La seconde étape consiste à entraîner le modèle avec les données “training”. Pour cela, on utilise la fonction train.
logit.fit <- train(admit ~ ., data = training,method="glm")
summary(logit.fit) # Les coefficients du modèle, et d’autres informations, peuvent être consultés avec la fonction summary
##
## Call:
## NULL
##
## Deviance Residuals:
## Min 1Q Median 3Q Max
## -1.5077 -0.8631 -0.6687 1.1553 2.1081
##
## Coefficients:
## Estimate Std. Error z value Pr(>|z|)
## (Intercept) -4.400802 1.371154 -3.210 0.00133 **
## gre 0.001576 0.001308 1.205 0.22838
## gpa 0.979762 0.417346 2.348 0.01889 *
## rank2 -0.386809 0.379228 -1.020 0.30773
## rank3 -1.185382 0.409420 -2.895 0.00379 **
## rank4 -1.061189 0.481667 -2.203 0.02758 *
## ---
## Signif. codes: 0 '***' 0.001 '**' 0.01 '*' 0.05 '.' 0.1 ' ' 1
##
## (Dispersion parameter for binomial family taken to be 1)
##
## Null deviance: 350.9 on 280 degrees of freedom
## Residual deviance: 327.1 on 275 degrees of freedom
## AIC: 339.1
##
## Number of Fisher Scoring iterations: 4
La variable gre et la variable rank 2 n’est pas gnificatives au seuil de 5%.

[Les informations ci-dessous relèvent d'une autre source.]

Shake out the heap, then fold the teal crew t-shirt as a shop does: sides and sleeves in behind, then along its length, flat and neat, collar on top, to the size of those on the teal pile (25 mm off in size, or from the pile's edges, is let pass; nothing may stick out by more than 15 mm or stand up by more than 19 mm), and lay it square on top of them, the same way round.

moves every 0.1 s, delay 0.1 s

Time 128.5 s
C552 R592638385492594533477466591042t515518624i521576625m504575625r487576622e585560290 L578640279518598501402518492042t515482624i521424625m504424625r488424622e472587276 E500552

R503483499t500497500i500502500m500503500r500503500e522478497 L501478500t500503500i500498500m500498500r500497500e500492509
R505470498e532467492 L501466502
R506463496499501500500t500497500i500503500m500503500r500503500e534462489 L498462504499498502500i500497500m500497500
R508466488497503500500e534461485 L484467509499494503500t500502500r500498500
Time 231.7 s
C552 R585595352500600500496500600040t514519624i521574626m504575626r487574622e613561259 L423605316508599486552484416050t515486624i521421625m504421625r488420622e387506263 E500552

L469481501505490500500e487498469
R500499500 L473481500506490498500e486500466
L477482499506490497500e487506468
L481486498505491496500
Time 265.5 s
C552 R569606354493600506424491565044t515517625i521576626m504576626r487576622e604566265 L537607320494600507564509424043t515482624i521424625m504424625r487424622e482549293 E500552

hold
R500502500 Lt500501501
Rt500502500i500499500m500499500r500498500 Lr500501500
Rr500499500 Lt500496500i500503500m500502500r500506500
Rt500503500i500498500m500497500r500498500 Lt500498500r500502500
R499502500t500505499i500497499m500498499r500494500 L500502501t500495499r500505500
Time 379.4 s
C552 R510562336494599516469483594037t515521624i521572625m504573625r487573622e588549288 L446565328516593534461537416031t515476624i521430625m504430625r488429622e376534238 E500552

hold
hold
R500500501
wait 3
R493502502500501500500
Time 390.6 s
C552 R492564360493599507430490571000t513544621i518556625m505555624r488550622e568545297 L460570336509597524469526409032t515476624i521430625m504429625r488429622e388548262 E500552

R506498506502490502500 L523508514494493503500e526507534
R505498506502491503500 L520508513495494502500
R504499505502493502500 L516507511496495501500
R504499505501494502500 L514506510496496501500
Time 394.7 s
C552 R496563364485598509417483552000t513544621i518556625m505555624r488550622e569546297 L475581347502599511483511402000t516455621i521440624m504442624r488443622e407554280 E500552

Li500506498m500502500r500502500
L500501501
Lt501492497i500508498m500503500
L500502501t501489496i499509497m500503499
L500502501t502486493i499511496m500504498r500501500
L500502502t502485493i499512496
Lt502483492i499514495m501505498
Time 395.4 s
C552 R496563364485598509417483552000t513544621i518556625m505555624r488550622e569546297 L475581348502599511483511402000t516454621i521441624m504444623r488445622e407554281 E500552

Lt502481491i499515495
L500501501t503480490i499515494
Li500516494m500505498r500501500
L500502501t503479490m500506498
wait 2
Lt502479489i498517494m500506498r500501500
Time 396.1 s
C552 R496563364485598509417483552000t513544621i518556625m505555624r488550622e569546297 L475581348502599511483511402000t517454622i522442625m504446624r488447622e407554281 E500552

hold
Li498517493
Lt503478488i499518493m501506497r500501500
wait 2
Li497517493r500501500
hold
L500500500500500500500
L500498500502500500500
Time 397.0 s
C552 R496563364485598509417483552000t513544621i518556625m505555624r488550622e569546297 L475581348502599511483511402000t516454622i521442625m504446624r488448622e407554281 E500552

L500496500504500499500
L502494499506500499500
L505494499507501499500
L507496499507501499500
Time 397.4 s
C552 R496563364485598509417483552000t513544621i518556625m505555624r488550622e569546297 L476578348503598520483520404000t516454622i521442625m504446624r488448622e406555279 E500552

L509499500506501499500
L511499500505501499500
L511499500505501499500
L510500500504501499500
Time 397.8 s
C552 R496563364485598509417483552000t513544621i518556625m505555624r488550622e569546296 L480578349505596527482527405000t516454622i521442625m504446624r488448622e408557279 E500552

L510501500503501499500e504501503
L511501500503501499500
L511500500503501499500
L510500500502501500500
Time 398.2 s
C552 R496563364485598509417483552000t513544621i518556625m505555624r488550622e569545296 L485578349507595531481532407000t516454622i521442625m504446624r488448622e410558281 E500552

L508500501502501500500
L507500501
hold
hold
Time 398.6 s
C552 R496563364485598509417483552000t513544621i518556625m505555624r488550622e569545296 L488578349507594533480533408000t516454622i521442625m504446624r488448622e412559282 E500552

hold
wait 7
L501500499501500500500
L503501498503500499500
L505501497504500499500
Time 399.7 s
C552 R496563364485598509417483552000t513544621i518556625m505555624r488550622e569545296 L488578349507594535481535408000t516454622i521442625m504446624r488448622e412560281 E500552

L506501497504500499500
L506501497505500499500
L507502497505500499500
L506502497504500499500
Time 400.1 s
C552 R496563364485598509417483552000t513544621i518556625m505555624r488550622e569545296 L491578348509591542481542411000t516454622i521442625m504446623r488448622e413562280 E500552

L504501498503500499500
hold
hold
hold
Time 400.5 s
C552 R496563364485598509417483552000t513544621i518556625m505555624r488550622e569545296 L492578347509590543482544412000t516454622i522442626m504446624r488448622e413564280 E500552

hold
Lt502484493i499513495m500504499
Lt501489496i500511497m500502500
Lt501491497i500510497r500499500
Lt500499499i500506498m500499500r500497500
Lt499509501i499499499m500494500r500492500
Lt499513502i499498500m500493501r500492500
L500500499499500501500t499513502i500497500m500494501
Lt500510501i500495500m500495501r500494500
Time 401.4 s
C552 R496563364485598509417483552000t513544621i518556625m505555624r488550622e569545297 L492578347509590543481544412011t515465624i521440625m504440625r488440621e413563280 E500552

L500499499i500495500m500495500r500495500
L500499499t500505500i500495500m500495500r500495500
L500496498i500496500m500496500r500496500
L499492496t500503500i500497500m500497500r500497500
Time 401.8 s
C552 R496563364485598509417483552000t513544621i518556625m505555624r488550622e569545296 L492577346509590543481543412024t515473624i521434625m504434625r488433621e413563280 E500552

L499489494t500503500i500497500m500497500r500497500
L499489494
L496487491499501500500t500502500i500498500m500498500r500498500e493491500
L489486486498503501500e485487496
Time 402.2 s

La troisième étape consiste à réaliser les prédictions sur le jeu de données testing, comme cela :
pred <- predict(logit.fit,newdata=testing)
table(pred)
## pred
## 0 1
## 102 17
Il s’agit enfin d’évaluer le modèle de classification, en créant une matrice de confusion (tableau à double entrée, celle des observations et celle des prédictions), et en calculant divers paramètres statistiques associés. Cela se fait très simplement à l’aide de la fonction confusionMatrix, comme cela :
mat <- confusionMatrix(data=pred,reference=testing$admit)
mat
## Confusion Matrix and Statistics
##
## Reference
## Prediction 0 1
## 0 76 26
## 1 5 12
##
## Accuracy : 0.7395
## 95% CI : (0.6511, 0.8156)
## No Information Rate : 0.6807
## P-Value [Acc > NIR] : 0.099091
##
## Kappa : 0.2977
##
## Mcnemar's Test P-Value : 0.000328
##
## Sensitivity : 0.9383
## Specificity : 0.3158
## Pos Pred Value : 0.7451
## Neg Pred Value : 0.7059
## Prevalence : 0.6807
## Detection Rate : 0.6387
## Detection Prevalence : 0.8571
## Balanced Accuracy : 0.6270
##
## 'Positive' Class : 0
##
Le paramètre “Accuracy” nous indique que 73% des prédictions sont correctes. Néanmoins, nous pouvons voir que la spécificité (la capacité du test à prédire une admission quand celle-ci a réellement eu lieu), est faible, puisqu’elle est seulement de l’ordre de 9,9% ! Le jeu de données testing comportait 38 admissions, le modèle n’en a prédit que 12.
Il est alors très facile d’essayer un autre algorithme de classification. Dans notre cas , nous utiliserons une classification naïve. bayésienne.
nb.fit <- naiveBayes(admit ~ ., data = training)
nb.pred <- predict(nb.fit,newdata=testing)
table(nb.pred)
## nb.pred
## 0 1
## 101 18
nb.mat <- confusionMatrix(data=nb.pred,reference=testing$admit)
nb.mat
## Confusion Matrix and Statistics
##
## Reference
## Prediction 0 1
## 0 75 26
## 1 6 12
##
## Accuracy : 0.7311
## 95% CI : (0.6421, 0.8082)
## No Information Rate : 0.6807
## P-Value [Acc > NIR] : 0.1392145
##
## Kappa : 0.281
##
## Mcnemar's Test P-Value : 0.0007829
##
## Sensitivity : 0.9259
## Specificity : 0.3158
## Pos Pred Value : 0.7426
## Neg Pred Value : 0.6667
## Prevalence : 0.6807
## Detection Rate : 0.6303
## Detection Prevalence : 0.8487
## Balanced Accuracy : 0.6209
##
## 'Positive' Class : 0
##
Le taux de prédiction est à peu près identiques , mais la spécificité est la même ; ici 12 admissions ont été prédites sur les 38 réelles.